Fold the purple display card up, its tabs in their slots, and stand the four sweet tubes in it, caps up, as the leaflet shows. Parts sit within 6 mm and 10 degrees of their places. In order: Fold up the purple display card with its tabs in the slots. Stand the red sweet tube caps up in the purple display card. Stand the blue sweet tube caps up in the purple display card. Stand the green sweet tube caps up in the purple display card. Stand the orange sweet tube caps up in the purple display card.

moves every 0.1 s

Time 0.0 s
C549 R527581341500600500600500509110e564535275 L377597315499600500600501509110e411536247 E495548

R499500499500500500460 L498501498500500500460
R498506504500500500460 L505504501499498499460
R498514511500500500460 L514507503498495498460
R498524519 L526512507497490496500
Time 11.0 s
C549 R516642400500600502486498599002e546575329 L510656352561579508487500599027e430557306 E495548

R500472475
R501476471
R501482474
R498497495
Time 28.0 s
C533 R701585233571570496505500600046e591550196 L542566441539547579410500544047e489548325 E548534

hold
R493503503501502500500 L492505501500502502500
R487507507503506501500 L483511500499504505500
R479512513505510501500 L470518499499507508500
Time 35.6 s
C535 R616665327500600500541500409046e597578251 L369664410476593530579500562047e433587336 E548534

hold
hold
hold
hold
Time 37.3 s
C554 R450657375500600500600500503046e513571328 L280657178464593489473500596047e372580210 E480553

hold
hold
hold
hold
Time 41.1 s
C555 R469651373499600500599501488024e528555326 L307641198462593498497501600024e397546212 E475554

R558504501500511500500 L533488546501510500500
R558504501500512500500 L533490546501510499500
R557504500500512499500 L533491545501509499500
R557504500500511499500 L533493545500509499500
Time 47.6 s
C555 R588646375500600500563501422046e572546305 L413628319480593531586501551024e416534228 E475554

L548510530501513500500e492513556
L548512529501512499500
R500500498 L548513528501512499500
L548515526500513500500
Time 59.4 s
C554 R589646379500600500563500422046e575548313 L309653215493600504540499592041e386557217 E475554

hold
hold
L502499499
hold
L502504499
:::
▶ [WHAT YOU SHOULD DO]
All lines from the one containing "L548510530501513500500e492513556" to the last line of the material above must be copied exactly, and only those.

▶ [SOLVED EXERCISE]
L548510530501513500500e492513556
L548512529501512499500
R500500498 L548513528501512499500
L548515526500513500500
Time 59.4 s
C554 R589646379500600500563500422046e575548313 L309653215493600504540499592041e386557217 E475554

hold
hold
L502499499
hold
L502504499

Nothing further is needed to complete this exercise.